The Daily Telegraph writer Robert Colvile has written a cogent paper for the Centre for Policy Studies about the way the internet is changing politics and policy, and the current failings of the political parties to embrace the brave new world.

And while I largely accept his argument (that the internet offers the potential to create a faster more chaotic, but more open, world in which politicians will have to find new language or risk becoming even more bland - and so less likeable) it is the caveats that he puts around that that I find just as compelling.

These essentially are that the on-line conversation leaves out swathes of the population and as such skews the debate.
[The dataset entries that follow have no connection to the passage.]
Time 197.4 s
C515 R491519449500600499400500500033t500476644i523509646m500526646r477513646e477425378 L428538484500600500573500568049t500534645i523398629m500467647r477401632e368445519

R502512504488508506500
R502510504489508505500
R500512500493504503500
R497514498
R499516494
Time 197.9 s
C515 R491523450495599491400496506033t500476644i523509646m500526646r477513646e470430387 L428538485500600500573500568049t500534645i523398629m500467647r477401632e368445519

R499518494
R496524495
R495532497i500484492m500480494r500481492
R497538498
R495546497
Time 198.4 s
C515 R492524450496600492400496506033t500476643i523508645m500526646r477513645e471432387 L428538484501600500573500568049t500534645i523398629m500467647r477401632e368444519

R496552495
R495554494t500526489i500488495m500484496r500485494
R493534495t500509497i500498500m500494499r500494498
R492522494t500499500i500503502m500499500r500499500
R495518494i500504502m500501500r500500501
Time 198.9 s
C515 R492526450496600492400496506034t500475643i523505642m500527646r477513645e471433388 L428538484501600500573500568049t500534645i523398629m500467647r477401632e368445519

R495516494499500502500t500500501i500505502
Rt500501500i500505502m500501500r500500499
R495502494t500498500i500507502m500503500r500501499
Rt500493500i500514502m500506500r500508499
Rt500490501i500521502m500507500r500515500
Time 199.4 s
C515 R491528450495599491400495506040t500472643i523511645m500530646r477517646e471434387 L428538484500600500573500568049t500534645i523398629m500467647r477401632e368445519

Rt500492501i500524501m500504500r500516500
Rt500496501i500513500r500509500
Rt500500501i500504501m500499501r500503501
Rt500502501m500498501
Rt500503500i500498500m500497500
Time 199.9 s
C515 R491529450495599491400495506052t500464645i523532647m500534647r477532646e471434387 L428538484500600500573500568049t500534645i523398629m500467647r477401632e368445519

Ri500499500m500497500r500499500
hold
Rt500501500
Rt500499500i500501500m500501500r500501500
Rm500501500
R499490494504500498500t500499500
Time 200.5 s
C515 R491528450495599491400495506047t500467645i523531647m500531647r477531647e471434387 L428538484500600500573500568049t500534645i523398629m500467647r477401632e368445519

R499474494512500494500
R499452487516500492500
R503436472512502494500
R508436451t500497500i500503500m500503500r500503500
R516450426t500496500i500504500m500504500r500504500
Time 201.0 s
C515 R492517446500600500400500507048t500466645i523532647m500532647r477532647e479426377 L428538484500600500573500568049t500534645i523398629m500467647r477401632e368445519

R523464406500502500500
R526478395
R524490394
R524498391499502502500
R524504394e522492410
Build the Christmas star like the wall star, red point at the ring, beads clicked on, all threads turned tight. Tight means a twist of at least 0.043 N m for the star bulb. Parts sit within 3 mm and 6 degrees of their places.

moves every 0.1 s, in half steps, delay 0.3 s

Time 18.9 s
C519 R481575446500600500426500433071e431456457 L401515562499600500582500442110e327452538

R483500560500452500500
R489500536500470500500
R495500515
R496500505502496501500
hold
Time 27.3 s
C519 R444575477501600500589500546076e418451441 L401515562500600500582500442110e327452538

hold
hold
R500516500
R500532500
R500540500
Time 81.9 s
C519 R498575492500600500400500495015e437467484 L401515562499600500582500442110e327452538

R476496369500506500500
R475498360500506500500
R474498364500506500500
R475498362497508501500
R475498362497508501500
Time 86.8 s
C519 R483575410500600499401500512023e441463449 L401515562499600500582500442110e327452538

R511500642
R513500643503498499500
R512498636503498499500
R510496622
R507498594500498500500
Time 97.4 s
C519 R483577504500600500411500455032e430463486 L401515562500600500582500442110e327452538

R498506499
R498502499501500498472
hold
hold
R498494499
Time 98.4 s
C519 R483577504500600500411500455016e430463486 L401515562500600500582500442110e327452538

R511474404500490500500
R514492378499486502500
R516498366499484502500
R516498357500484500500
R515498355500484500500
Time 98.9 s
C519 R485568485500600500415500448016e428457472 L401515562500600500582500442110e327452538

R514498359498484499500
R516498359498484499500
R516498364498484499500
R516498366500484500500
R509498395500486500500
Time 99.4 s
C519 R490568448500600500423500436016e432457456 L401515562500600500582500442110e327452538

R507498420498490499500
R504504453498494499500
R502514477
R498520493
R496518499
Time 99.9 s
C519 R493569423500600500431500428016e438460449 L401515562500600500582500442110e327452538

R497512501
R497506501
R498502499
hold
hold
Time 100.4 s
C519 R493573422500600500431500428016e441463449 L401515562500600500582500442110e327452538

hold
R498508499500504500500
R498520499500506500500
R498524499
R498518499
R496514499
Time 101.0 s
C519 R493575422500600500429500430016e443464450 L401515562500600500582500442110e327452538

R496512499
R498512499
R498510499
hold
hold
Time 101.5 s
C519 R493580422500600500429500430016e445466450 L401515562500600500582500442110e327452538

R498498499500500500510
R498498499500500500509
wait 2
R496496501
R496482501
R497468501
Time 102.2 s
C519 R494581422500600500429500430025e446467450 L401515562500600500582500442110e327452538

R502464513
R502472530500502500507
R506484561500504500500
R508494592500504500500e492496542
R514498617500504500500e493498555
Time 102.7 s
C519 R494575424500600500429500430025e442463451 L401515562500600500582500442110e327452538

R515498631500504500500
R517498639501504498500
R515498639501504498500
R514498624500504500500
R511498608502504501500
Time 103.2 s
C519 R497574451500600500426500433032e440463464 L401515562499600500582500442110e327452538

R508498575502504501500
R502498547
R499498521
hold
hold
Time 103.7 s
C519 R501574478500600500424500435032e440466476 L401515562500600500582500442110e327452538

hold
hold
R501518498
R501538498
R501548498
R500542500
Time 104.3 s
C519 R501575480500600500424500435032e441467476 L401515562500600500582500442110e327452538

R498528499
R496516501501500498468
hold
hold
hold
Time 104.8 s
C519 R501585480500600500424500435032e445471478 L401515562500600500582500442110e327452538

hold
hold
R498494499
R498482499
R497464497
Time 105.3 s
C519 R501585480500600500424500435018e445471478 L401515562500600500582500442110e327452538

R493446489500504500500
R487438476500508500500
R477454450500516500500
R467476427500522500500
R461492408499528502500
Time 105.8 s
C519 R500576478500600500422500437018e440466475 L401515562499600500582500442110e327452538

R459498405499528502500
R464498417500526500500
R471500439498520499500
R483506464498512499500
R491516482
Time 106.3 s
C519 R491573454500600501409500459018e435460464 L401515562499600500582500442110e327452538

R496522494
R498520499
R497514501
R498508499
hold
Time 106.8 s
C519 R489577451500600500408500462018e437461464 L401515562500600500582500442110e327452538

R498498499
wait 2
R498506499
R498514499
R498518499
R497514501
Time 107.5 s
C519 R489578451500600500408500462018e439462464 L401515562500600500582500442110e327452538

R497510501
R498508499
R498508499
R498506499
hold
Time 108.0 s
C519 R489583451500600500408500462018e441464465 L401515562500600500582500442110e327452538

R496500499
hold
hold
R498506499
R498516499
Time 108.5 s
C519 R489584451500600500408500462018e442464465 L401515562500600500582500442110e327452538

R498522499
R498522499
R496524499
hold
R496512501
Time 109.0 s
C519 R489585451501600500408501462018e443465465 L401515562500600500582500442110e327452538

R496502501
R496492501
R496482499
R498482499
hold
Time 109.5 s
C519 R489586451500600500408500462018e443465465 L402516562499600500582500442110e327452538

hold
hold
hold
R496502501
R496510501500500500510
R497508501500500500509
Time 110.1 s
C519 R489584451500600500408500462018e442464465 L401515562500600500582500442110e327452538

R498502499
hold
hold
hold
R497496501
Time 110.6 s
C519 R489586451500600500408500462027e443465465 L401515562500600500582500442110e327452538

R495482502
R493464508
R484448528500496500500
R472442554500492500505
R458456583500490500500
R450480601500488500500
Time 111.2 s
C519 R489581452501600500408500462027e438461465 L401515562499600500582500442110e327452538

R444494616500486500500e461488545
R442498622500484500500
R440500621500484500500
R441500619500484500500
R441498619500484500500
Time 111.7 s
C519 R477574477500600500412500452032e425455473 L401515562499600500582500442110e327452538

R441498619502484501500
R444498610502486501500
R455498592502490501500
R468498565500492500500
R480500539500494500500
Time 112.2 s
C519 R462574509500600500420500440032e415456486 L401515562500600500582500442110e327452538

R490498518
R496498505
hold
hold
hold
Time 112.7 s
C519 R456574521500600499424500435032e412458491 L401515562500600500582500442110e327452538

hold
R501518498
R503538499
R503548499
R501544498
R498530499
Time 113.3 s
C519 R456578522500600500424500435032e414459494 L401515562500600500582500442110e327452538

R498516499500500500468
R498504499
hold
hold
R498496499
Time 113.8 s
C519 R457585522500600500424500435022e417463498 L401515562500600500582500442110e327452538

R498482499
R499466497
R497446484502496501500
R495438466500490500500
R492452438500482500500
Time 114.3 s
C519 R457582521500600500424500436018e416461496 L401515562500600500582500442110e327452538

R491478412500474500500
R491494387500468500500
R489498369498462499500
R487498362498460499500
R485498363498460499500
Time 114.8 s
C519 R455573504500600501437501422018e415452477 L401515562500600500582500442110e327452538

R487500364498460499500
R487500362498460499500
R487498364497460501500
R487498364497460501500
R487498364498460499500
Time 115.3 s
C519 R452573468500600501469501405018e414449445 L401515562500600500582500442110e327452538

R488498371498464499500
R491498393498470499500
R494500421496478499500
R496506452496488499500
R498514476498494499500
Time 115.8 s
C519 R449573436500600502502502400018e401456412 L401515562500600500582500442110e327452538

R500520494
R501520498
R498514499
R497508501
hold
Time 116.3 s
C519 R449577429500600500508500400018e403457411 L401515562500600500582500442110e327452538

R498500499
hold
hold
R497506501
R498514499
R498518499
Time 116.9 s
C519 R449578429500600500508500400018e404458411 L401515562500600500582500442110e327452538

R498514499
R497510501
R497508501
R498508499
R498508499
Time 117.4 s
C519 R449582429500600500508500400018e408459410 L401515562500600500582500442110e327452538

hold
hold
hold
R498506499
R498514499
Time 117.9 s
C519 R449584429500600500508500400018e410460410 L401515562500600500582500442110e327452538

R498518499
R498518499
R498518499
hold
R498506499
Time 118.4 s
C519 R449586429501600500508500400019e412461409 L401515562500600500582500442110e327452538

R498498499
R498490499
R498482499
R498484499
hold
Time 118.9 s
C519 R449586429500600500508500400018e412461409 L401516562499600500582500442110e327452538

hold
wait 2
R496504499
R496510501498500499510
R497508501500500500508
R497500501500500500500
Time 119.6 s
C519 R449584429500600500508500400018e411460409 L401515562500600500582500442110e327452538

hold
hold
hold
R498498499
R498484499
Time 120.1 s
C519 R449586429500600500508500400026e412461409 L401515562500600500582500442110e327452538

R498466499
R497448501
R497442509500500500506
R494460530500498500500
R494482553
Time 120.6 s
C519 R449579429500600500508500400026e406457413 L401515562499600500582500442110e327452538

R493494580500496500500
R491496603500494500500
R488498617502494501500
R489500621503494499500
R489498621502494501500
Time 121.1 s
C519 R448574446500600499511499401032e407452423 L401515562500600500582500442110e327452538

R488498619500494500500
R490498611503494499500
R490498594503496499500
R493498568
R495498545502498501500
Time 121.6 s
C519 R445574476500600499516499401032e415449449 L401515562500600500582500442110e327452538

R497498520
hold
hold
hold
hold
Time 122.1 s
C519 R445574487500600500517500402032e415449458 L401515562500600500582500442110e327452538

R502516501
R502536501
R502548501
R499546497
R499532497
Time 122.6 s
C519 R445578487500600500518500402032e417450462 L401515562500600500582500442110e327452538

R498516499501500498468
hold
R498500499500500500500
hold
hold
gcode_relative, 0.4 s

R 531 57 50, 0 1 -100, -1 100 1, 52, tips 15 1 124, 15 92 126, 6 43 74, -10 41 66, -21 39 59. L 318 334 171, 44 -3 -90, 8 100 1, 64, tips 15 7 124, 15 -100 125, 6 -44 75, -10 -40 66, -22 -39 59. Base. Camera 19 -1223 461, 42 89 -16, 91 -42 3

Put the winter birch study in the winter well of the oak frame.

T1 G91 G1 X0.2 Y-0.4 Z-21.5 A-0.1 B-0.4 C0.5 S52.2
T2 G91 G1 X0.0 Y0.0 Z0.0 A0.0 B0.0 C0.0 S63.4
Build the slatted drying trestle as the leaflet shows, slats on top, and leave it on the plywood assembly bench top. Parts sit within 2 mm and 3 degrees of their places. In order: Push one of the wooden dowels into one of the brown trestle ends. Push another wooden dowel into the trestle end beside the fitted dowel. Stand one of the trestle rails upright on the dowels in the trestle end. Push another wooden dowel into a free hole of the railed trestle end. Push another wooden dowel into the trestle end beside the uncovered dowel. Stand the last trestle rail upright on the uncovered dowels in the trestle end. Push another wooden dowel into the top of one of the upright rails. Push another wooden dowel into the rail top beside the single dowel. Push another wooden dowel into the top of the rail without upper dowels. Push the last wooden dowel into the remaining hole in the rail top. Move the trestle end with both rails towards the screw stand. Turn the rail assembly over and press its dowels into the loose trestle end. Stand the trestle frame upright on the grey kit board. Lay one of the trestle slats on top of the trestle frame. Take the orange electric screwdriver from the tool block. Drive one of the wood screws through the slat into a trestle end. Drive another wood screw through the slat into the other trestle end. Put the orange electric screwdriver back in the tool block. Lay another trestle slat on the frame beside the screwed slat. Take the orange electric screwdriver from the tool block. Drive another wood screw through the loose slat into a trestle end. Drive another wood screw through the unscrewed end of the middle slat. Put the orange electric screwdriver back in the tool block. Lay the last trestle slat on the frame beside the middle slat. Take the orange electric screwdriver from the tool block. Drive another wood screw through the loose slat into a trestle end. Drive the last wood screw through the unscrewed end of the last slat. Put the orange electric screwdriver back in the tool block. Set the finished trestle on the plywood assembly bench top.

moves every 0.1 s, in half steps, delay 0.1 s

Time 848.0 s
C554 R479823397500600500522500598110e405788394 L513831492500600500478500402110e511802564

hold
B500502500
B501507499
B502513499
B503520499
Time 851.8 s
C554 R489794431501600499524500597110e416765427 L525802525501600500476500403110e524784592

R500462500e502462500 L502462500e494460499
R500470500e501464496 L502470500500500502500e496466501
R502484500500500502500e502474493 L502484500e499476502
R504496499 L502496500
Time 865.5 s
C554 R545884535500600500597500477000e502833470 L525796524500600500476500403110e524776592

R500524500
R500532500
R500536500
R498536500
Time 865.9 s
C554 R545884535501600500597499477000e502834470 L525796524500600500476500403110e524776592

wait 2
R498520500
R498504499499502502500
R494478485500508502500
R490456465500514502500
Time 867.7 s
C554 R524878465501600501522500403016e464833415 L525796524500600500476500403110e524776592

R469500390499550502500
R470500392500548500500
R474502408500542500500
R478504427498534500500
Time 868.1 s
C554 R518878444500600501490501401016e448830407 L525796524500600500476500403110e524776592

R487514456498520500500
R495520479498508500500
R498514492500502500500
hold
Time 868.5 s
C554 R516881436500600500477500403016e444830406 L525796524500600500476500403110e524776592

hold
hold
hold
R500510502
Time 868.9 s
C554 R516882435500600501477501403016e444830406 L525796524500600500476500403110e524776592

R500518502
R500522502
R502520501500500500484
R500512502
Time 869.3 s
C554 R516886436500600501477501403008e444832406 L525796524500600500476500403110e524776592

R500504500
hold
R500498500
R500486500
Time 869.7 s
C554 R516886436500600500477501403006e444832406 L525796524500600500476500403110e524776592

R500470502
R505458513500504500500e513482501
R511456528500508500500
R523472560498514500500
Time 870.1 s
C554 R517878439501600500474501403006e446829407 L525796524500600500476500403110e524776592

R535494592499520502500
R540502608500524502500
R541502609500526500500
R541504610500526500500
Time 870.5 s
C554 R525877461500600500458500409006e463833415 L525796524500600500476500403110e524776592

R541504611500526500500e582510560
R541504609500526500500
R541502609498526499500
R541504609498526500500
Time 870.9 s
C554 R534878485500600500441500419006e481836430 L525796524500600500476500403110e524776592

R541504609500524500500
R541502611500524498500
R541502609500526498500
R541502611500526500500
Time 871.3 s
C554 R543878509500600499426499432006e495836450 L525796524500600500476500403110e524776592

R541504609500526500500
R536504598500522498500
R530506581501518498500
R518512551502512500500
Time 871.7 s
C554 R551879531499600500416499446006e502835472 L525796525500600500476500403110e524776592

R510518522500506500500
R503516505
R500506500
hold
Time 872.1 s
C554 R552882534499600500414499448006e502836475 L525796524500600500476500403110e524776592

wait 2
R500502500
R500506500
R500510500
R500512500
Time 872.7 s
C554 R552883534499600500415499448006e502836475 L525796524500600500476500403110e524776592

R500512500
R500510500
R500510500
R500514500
So while he says “67% of Britons use the internet in one way or another” he also says:

  • In the UK, in 2006, 51% of those earning up to £10,400 had never used the internet, compared to 6% of those on £36,400 or more.
  • 71% of those aged 65 and over in this country have never used the internet.
  • As we go down the age range, internet use grows rapidly - only 35% of those aged between 55 and 64 have never gone on-line, falling to just 4% of the digital near-natives in the 16 to 24 bracket.

So our on-line politics is likely to be dominated by younger, wealthier people; and I can’t help noticing that Colvile doesn’t talk about whether there biases around ethnicity or gender.

Which makes me think that, while he may be right in saying that the net savy MP (and for our purposes we can substitute councillor) will find that:

by inhabiting the same on-line spaces as their constituents on a day-to-day basis, MPs will interact with them in much more normal conditions - when the MP is not the privileged voice of authority, but merely one member of a conversation among many.

But the elected representative needs to consider how they’ll represent all of the views of all their constituents, not just those of us who are webheads, so the new politics will need strategies that reach beyond the net, even while they take the best of the net’s creative drive with them.